The flavor enhancers and preservatives BHA (butylated hydroxyanisole) and BHT (butylated hydroxytoluene) are restricted throughout Europe but are widely used in American food products: cereals, gum, fast food, processed potatoes, drink mixes, shortening, snack foods. Evidence on BHT is mixed, but BHA is listed in a United States government report on carcinogens as “reasonably anticipated” to be a human carcinogen.

Brominated vegetable oil (BVO)

Banned in the EU and Japan, BVO helps keep citrus flavoring from separating in some sodas and sports drinks. The concerns are that the additive contains bromine, the element found in brominated flame retardants. Bromine builds up in the body, and excessive consumption (more than 2 liters a day) has lead to reports of memory loss, as well as skin and nerve damage. Although the Food and Drug Administration (FDA) initially categorized BVO as “generally recognized as safe,” the agency later reversed that decision, and its use is currently allowed as an additive.

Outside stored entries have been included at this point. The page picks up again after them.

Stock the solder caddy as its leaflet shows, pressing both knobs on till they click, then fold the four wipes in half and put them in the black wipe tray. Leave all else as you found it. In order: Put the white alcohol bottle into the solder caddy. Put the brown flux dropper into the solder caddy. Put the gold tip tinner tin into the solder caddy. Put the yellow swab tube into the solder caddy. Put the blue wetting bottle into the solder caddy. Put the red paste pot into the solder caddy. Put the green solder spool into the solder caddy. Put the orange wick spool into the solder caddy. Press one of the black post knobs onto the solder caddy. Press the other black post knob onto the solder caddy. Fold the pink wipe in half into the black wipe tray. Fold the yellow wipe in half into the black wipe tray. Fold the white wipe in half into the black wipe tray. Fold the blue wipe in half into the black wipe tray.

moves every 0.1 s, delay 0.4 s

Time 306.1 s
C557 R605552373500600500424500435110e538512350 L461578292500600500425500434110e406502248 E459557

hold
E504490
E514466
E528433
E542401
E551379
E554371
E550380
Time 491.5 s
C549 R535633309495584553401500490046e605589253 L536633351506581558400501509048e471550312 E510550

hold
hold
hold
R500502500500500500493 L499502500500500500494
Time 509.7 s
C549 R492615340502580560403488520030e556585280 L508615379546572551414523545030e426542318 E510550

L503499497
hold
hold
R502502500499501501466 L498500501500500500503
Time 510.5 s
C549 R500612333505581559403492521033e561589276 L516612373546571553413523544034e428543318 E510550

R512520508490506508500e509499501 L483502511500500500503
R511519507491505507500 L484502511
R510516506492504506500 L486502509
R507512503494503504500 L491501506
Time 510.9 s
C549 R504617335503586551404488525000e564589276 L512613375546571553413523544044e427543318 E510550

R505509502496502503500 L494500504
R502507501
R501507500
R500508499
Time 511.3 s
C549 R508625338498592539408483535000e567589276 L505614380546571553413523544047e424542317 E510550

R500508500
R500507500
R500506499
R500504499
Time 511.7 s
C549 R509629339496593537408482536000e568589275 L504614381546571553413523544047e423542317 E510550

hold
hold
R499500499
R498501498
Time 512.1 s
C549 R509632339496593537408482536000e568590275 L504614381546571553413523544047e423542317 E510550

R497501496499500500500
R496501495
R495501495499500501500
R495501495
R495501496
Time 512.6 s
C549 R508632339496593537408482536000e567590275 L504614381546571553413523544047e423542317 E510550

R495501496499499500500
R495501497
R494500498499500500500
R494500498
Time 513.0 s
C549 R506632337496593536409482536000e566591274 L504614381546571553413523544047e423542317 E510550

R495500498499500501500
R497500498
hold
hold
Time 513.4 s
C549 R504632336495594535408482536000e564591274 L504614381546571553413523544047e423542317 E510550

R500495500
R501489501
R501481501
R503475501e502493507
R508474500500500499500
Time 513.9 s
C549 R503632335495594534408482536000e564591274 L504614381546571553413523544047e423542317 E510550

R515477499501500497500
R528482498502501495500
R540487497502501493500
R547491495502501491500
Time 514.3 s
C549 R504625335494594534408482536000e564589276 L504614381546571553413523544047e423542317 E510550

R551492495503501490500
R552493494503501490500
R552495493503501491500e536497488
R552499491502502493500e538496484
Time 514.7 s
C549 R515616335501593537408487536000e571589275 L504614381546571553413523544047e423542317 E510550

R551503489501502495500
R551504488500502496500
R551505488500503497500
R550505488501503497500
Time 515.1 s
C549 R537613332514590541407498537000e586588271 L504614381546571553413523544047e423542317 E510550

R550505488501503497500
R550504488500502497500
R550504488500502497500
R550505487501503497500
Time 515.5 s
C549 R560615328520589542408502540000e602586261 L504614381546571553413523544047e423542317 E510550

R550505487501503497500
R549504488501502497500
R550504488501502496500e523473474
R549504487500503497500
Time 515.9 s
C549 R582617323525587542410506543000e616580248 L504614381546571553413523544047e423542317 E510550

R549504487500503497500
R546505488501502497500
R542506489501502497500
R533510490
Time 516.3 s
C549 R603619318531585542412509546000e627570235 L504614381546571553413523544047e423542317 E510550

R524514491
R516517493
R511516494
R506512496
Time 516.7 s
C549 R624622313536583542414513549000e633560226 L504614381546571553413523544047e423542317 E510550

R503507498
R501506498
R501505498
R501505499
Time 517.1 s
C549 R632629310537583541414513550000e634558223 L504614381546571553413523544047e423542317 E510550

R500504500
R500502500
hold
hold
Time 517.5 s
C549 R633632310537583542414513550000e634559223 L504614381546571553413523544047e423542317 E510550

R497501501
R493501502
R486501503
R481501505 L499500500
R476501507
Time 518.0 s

Yellow food dyes no. 5 and no. 6, and red dye no. 40

About 15 million pounds of petroleum-based dyes are used in food each year, and according to Rich Food, Poor Food, red #40, yellow #5, and yellow #6 account for 90 percent of all dyes used. These dyes can be used in foods sold in Europe, but the products must carry a warning saying the coloring agents “may have an adverse effect on activity and attention in children.” No such warning is used in the States, though red #40 — found in fruit cocktail, maraschino cherries, grenadine, cherry pie mix, ice cream, candy, bakery products and more — may contain the carcinogenic contaminant p-Cresidine, note authors Jayson Calton, Ph.D., and Mira Calton, CN. The F.D.A.’s website says reactions to food coloring are rare but acknowledges that yellow dye No. 5, used widely in drinks, desserts, processed vegetables, and drugs, may cause itching and hives. Yet the Caltons cite studies of yellow #5 and #6 that showed genotoxicity, a deterioration of the cell’s genetic material with the potential to mutate healthy DNA, as well as tumors in the kidneys and adrenal glands of laboratory animals.

Farm animal drugs

Trace your food back to the farm, and you’ll find drugs that won’t fly in the EU or Canada. Approved by the F.D.A. in 1993, recombinant bovine growth hormone (rBGH) is a synthetic hormone developed by Monsanto to increase milk production in dairy cows. Opponents to rBGH cite concerns for both cow and human health, and the Codex Alimentarius Commission, the UN’s leading food safety body, twice concluded there was no consensus that hormone was safe for human health.

Ractopamine, a feed additive used in the United States to increase weight gain in pigs, cattle, and turkeys raised for meat, is banned in some 160 countries. Studies on the additive are extremely limited. Studies from the European Food Safety Authority found ractopamine causes elevated heart rates and heart-pounding sensations in humans, and in 2009, the group concluded there were not enough data to show it was safe for human consumption at any level.

An F.D.A. spokeswoman told The New York Times both drugs are safe.